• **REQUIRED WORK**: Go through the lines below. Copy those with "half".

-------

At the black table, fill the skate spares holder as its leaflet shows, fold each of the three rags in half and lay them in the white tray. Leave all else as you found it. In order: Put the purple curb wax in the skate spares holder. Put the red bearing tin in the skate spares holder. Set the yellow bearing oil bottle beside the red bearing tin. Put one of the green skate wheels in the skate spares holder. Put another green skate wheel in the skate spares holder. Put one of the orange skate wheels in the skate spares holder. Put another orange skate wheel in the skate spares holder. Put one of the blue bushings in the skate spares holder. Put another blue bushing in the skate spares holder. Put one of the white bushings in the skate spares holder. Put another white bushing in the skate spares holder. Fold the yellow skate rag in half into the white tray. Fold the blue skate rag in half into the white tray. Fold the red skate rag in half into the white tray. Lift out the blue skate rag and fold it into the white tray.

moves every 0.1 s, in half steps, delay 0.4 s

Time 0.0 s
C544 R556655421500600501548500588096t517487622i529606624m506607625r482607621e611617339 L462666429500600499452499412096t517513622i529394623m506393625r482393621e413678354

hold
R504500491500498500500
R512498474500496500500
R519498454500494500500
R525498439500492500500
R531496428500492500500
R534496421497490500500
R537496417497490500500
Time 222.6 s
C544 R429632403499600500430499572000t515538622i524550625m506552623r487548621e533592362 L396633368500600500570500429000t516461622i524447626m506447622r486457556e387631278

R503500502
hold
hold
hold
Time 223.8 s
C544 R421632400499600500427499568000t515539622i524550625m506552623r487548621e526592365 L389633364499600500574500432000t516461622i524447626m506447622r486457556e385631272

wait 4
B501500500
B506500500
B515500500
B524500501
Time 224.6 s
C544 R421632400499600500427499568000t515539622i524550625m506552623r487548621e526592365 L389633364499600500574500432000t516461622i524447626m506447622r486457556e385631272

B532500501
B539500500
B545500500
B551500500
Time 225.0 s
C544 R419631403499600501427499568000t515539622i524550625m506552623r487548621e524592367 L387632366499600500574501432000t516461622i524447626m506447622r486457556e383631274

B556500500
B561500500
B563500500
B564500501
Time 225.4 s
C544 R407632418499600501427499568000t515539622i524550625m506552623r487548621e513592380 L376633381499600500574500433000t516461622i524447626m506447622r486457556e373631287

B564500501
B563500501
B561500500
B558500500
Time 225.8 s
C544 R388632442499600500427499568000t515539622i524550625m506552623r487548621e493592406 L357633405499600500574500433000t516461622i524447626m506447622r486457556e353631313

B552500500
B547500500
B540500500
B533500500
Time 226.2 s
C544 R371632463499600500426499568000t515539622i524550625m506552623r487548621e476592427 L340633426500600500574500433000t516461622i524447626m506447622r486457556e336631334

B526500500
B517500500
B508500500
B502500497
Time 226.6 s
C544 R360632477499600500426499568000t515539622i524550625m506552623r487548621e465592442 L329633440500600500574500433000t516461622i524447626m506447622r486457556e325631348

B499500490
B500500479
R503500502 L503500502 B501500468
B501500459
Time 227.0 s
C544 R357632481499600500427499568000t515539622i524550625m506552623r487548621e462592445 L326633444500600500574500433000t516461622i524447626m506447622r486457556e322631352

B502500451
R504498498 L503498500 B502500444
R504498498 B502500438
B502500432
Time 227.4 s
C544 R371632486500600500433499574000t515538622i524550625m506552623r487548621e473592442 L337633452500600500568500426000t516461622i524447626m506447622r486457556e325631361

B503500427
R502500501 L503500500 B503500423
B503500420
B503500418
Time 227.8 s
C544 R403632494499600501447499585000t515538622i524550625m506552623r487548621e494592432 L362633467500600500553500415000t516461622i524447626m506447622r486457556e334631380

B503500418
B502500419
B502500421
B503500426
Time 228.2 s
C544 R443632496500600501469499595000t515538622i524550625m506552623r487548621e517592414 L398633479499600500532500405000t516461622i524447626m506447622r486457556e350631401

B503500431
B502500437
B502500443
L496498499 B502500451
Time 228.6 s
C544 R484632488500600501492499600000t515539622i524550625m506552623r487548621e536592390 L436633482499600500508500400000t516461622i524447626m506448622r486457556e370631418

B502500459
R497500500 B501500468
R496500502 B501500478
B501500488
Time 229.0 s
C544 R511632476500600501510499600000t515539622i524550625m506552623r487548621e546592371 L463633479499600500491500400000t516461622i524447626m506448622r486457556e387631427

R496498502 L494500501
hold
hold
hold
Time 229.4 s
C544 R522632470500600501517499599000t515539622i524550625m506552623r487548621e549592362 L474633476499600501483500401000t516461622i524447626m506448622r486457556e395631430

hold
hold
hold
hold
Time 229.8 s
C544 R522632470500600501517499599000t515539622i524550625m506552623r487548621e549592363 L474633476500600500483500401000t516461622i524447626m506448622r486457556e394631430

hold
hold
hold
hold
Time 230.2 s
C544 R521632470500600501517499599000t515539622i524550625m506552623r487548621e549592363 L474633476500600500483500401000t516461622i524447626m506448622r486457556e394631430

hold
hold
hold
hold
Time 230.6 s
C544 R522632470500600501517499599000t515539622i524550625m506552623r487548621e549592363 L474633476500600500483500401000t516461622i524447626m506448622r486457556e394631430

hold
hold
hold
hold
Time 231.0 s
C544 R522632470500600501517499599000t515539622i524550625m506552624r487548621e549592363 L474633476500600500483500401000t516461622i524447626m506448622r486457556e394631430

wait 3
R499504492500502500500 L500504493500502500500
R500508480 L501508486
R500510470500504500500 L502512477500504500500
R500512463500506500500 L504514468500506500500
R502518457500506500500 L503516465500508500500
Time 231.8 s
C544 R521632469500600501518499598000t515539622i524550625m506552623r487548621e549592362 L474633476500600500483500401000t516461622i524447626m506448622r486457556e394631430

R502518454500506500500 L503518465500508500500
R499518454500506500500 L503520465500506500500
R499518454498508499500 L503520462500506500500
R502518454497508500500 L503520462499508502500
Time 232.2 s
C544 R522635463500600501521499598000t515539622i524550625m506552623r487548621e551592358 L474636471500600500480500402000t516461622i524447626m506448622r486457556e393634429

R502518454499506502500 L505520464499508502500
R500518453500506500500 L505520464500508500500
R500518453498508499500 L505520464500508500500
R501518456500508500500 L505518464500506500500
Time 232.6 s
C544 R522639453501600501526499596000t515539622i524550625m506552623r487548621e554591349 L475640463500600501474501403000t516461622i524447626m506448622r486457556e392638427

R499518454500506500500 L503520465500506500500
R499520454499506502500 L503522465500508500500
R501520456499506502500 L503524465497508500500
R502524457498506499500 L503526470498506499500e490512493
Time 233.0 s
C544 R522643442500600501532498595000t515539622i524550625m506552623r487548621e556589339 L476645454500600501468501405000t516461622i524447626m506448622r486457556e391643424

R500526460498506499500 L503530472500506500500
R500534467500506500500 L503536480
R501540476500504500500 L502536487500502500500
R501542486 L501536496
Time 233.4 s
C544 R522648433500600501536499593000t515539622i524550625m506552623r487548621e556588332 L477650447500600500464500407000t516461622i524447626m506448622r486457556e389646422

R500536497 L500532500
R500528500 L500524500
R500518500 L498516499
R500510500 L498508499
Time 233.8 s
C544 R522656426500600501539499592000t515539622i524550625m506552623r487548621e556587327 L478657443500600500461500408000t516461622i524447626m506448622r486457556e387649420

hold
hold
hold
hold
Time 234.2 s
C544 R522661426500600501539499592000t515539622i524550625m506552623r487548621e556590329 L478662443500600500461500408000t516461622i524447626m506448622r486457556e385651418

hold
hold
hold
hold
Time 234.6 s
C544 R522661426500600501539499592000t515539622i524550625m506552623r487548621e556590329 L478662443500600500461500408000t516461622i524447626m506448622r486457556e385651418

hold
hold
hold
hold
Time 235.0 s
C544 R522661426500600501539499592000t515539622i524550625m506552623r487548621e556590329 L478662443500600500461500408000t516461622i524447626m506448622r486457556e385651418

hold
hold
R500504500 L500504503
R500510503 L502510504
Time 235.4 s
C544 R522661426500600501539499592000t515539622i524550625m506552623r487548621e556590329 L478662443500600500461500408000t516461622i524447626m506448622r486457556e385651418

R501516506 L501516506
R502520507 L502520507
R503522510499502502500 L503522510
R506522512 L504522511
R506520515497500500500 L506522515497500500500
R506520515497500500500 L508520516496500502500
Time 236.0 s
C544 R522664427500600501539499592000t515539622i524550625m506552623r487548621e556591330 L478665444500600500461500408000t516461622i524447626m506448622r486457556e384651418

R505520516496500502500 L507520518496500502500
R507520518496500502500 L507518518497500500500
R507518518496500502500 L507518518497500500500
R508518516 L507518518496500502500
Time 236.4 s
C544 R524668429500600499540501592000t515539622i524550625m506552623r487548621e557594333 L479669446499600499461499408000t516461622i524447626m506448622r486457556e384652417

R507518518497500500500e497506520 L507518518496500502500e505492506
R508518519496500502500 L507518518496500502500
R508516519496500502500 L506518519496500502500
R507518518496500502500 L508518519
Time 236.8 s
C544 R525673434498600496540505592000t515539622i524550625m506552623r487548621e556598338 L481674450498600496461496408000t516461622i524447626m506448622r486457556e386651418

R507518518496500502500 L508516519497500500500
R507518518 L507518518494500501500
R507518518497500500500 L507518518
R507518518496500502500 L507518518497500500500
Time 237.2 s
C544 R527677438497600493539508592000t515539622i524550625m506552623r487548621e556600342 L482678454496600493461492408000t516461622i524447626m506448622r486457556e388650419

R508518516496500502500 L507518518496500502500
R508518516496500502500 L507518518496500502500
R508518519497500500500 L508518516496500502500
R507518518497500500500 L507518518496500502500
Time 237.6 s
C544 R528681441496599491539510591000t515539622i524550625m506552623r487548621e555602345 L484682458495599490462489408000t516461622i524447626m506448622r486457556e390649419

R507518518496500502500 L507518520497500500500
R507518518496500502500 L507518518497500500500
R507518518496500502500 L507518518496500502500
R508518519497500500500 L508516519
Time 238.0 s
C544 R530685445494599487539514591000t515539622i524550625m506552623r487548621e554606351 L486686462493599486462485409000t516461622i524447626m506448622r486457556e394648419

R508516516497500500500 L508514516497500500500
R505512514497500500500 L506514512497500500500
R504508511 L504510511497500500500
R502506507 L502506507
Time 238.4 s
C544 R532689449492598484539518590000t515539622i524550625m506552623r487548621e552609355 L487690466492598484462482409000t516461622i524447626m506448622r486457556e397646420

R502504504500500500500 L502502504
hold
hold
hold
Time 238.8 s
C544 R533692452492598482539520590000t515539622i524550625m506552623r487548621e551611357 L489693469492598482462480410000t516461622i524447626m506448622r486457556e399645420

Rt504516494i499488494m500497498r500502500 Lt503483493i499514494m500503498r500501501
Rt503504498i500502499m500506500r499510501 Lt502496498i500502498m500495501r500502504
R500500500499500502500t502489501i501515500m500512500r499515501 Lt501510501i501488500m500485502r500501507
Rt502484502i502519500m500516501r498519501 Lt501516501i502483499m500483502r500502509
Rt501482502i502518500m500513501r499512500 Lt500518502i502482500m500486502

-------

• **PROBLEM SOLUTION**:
At the black table, fill the skate spares holder as its leaflet shows, fold each of the three rags in half and lay them in the white tray. Leave all else as you found it. In order: Put the purple curb wax in the skate spares holder. Put the red bearing tin in the skate spares holder. Set the yellow bearing oil bottle beside the red bearing tin. Put one of the green skate wheels in the skate spares holder. Put another green skate wheel in the skate spares holder. Put one of the orange skate wheels in the skate spares holder. Put another orange skate wheel in the skate spares holder. Put one of the blue bushings in the skate spares holder. Put another blue bushing in the skate spares holder. Put one of the white bushings in the skate spares holder. Put another white bushing in the skate spares holder. Fold the yellow skate rag in half into the white tray. Fold the blue skate rag in half into the white tray. Fold the red skate rag in half into the white tray. Lift out the blue skate rag and fold it into the white tray.
moves every 0.1 s, in half steps, delay 0.4 s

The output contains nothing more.